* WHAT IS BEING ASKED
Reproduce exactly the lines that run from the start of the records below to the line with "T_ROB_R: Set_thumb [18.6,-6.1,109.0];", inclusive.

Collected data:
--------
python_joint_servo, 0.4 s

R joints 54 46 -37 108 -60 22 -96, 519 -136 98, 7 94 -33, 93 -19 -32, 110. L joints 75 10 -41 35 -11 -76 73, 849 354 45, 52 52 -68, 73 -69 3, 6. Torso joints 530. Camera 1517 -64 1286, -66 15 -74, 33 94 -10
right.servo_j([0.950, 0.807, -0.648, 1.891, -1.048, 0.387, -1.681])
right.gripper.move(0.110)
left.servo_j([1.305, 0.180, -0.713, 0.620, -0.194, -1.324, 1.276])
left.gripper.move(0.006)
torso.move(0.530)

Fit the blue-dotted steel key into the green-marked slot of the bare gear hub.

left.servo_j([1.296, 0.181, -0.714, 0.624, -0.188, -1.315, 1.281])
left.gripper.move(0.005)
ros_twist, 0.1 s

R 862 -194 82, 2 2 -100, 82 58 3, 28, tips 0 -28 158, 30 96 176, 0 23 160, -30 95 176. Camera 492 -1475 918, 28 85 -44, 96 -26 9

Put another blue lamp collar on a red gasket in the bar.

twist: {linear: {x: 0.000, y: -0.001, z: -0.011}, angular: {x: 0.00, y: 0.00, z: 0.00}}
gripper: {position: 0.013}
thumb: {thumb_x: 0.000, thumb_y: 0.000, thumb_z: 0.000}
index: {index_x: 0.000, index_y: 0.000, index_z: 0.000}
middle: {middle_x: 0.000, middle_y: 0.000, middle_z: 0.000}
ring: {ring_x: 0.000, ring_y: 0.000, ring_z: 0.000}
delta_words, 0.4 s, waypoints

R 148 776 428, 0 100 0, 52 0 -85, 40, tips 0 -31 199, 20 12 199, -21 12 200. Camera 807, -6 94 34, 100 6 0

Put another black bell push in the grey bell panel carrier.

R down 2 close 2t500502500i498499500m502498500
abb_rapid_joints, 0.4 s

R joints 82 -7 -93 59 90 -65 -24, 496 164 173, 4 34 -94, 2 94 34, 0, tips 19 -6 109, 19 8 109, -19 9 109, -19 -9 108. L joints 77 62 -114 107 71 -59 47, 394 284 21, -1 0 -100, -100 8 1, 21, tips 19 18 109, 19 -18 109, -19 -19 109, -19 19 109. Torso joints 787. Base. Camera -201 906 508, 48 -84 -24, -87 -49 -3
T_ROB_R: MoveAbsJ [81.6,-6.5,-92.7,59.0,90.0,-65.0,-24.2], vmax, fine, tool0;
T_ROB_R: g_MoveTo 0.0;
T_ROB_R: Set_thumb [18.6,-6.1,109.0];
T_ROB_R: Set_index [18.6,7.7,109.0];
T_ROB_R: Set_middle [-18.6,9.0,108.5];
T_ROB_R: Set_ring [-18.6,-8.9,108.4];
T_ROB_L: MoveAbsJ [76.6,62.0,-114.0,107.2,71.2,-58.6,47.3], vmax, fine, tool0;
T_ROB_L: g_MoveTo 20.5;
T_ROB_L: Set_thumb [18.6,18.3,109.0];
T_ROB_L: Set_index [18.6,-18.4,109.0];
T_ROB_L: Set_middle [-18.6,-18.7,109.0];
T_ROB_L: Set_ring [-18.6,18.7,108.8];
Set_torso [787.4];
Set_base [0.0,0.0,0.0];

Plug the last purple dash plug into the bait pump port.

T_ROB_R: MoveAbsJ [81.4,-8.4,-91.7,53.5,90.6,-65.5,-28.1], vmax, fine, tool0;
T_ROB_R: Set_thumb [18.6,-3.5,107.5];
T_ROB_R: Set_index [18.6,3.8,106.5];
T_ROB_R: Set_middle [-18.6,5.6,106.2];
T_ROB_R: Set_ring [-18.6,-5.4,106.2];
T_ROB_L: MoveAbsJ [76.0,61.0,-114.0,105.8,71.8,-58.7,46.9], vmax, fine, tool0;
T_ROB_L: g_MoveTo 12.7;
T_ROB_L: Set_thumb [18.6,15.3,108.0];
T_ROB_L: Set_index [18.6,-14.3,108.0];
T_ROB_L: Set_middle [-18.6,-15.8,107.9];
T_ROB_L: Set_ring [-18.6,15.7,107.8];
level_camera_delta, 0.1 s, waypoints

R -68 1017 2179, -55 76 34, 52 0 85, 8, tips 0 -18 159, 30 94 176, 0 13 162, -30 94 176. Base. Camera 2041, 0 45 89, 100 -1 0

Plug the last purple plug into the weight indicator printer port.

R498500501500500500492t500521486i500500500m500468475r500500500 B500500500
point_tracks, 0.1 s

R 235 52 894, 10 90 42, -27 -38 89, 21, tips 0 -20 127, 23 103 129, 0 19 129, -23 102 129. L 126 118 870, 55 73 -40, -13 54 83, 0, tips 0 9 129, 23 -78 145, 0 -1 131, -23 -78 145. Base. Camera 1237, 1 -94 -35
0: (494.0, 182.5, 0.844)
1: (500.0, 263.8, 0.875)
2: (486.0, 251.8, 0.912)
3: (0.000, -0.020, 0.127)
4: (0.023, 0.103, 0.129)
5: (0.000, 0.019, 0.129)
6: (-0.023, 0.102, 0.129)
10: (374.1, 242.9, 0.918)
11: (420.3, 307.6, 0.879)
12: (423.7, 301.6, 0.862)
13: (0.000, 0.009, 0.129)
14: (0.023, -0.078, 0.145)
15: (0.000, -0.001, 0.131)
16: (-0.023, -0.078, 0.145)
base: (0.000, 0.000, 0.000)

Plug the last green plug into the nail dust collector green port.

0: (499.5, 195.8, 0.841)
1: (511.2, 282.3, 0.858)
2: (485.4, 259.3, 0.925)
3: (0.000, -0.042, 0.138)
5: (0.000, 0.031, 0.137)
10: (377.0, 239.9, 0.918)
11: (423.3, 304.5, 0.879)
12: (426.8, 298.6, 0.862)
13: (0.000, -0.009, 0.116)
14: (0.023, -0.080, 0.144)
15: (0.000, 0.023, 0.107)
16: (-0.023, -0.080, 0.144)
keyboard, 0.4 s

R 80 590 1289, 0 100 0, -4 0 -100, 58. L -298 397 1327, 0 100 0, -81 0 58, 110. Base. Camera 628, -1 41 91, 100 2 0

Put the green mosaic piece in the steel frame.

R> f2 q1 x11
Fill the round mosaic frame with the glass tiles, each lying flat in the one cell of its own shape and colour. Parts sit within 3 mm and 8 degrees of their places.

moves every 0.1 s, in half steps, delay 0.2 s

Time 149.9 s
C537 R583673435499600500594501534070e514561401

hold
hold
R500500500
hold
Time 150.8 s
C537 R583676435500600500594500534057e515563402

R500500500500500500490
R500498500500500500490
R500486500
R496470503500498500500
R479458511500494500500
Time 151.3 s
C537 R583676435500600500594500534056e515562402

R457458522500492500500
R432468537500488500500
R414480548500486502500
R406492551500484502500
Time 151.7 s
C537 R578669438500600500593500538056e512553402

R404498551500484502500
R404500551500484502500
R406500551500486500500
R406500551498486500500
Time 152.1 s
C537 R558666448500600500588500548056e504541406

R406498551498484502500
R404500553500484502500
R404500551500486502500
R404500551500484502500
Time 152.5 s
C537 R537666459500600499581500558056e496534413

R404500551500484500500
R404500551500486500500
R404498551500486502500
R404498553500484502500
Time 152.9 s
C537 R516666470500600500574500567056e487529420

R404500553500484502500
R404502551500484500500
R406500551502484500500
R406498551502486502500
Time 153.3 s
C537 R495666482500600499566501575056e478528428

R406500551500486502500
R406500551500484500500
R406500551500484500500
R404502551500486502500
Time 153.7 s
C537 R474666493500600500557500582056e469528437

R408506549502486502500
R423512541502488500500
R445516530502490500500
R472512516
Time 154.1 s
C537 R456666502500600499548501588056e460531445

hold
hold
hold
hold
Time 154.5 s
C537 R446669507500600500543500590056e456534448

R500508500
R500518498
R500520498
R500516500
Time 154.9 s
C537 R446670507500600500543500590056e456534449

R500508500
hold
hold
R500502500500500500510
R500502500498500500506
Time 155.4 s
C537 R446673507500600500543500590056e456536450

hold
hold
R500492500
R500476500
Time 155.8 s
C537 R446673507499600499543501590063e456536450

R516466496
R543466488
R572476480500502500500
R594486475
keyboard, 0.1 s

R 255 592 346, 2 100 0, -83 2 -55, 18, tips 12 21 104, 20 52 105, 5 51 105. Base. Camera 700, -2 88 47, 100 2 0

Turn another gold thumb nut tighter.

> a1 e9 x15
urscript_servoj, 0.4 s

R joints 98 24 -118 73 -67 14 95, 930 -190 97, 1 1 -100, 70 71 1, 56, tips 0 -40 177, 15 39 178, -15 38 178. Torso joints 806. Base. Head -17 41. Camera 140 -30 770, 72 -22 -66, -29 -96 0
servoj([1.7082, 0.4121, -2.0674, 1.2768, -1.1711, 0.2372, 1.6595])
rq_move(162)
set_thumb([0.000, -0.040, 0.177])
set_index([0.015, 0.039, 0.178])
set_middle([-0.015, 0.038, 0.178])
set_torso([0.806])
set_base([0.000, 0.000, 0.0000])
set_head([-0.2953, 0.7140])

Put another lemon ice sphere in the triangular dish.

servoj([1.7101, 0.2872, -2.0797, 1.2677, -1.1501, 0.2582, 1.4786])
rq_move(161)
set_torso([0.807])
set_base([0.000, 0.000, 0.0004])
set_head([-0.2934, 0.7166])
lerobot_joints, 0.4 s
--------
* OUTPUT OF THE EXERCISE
python_joint_servo, 0.4 s

R joints 54 46 -37 108 -60 22 -96, 519 -136 98, 7 94 -33, 93 -19 -32, 110. L joints 75 10 -41 35 -11 -76 73, 849 354 45, 52 52 -68, 73 -69 3, 6. Torso joints 530. Camera 1517 -64 1286, -66 15 -74, 33 94 -10
right.servo_j([0.950, 0.807, -0.648, 1.891, -1.048, 0.387, -1.681])
right.gripper.move(0.110)
left.servo_j([1.305, 0.180, -0.713, 0.620, -0.194, -1.324, 1.276])
left.gripper.move(0.006)
torso.move(0.530)

Fit the blue-dotted steel key into the green-marked slot of the bare gear hub.

left.servo_j([1.296, 0.181, -0.714, 0.624, -0.188, -1.315, 1.281])
left.gripper.move(0.005)
ros_twist, 0.1 s

R 862 -194 82, 2 2 -100, 82 58 3, 28, tips 0 -28 158, 30 96 176, 0 23 160, -30 95 176. Camera 492 -1475 918, 28 85 -44, 96 -26 9

Put another blue lamp collar on a red gasket in the bar.

twist: {linear: {x: 0.000, y: -0.001, z: -0.011}, angular: {x: 0.00, y: 0.00, z: 0.00}}
gripper: {position: 0.013}
thumb: {thumb_x: 0.000, thumb_y: 0.000, thumb_z: 0.000}
index: {index_x: 0.000, index_y: 0.000, index_z: 0.000}
middle: {middle_x: 0.000, middle_y: 0.000, middle_z: 0.000}
ring: {ring_x: 0.000, ring_y: 0.000, ring_z: 0.000}
delta_words, 0.4 s, waypoints

R 148 776 428, 0 100 0, 52 0 -85, 40, tips 0 -31 199, 20 12 199, -21 12 200. Camera 807, -6 94 34, 100 6 0

Put another black bell push in the grey bell panel carrier.

R down 2 close 2t500502500i498499500m502498500
abb_rapid_joints, 0.4 s

R joints 82 -7 -93 59 90 -65 -24, 496 164 173, 4 34 -94, 2 94 34, 0, tips 19 -6 109, 19 8 109, -19 9 109, -19 -9 108. L joints 77 62 -114 107 71 -59 47, 394 284 21, -1 0 -100, -100 8 1, 21, tips 19 18 109, 19 -18 109, -19 -19 109, -19 19 109. Torso joints 787. Base. Camera -201 906 508, 48 -84 -24, -87 -49 -3
T_ROB_R: MoveAbsJ [81.6,-6.5,-92.7,59.0,90.0,-65.0,-24.2], vmax, fine, tool0;
T_ROB_R: g_MoveTo 0.0;
T_ROB_R: Set_thumb [18.6,-6.1,109.0];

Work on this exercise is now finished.